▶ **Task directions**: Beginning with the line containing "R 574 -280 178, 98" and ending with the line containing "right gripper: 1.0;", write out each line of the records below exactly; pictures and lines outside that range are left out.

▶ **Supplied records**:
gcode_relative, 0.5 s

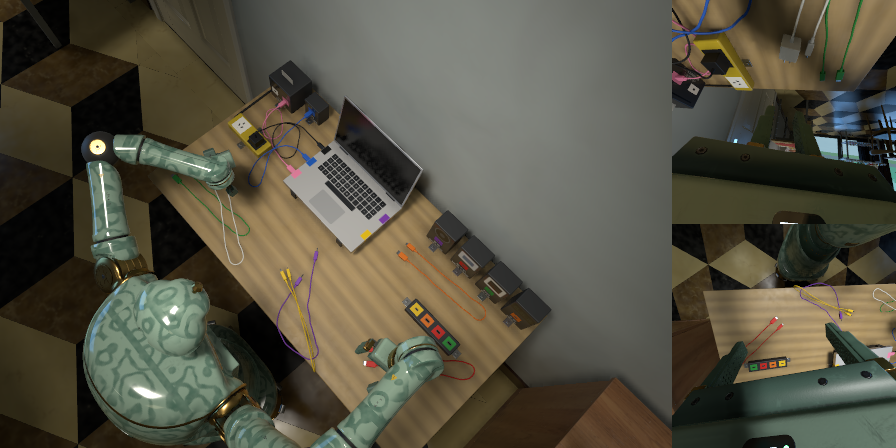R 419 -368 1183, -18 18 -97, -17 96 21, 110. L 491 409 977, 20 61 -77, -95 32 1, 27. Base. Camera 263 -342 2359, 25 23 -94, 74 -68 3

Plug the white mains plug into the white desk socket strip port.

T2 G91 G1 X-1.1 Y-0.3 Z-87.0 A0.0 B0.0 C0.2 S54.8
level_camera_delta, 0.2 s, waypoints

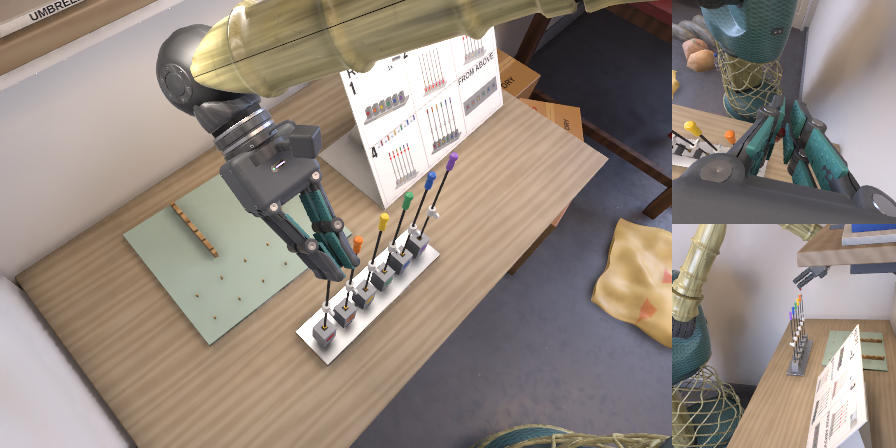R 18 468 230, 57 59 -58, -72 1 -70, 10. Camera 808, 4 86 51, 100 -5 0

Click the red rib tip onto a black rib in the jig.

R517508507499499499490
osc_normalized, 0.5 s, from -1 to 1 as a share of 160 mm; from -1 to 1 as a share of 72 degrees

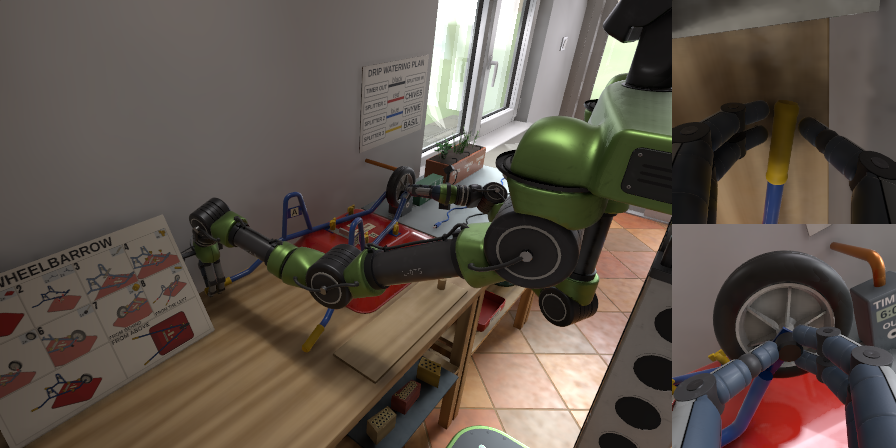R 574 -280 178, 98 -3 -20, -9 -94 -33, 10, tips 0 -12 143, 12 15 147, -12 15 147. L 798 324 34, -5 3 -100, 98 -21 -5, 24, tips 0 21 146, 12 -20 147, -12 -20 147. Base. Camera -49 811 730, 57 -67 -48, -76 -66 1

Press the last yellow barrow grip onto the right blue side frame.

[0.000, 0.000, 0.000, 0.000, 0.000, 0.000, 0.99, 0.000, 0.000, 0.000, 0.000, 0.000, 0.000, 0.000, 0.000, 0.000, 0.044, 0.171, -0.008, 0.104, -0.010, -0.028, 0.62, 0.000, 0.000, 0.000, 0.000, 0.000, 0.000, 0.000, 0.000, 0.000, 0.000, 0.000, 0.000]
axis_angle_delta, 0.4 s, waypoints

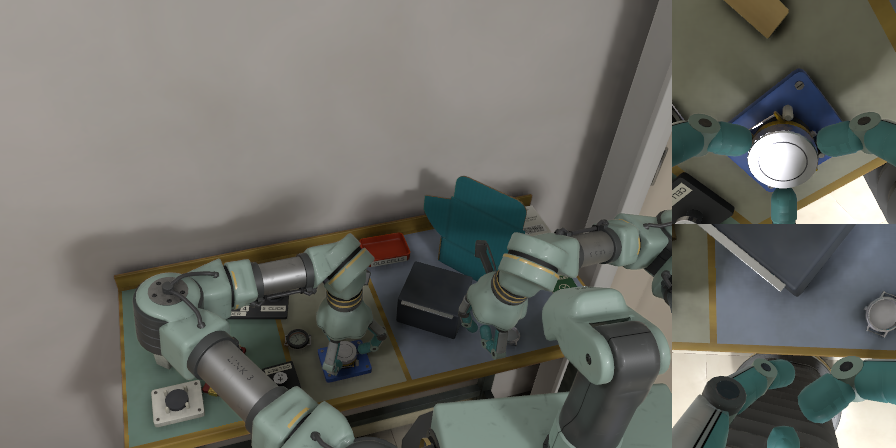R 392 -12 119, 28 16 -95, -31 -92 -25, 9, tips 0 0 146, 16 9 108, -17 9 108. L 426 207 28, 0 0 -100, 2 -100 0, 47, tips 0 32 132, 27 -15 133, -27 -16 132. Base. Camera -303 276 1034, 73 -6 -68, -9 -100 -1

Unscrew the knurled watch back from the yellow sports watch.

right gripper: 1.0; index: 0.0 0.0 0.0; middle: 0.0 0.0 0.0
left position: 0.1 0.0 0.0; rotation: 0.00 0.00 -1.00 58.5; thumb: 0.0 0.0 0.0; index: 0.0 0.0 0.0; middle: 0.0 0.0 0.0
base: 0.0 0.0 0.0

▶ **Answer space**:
R 574 -280 178, 98 -3 -20, -9 -94 -33, 10, tips 0 -12 143, 12 15 147, -12 15 147. L 798 324 34, -5 3 -100, 98 -21 -5, 24, tips 0 21 146, 12 -20 147, -12 -20 147. Base. Camera -49 811 730, 57 -67 -48, -76 -66 1

Press the last yellow barrow grip onto the right blue side frame.

[0.000, 0.000, 0.000, 0.000, 0.000, 0.000, 0.99, 0.000, 0.000, 0.000, 0.000, 0.000, 0.000, 0.000, 0.000, 0.000, 0.044, 0.171, -0.008, 0.104, -0.010, -0.028, 0.62, 0.000, 0.000, 0.000, 0.000, 0.000, 0.000, 0.000, 0.000, 0.000, 0.000, 0.000, 0.000]
axis_angle_delta, 0.4 s, waypoints

R 392 -12 119, 28 16 -95, -31 -92 -25, 9, tips 0 0 146, 16 9 108, -17 9 108. L 426 207 28, 0 0 -100, 2 -100 0, 47, tips 0 32 132, 27 -15 133, -27 -16 132. Base. Camera -303 276 1034, 73 -6 -68, -9 -100 -1

Unscrew the knurled watch back from the yellow sports watch.

right gripper: 1.0; index: 0.0 0.0 0.0; middle: 0.0 0.0 0.0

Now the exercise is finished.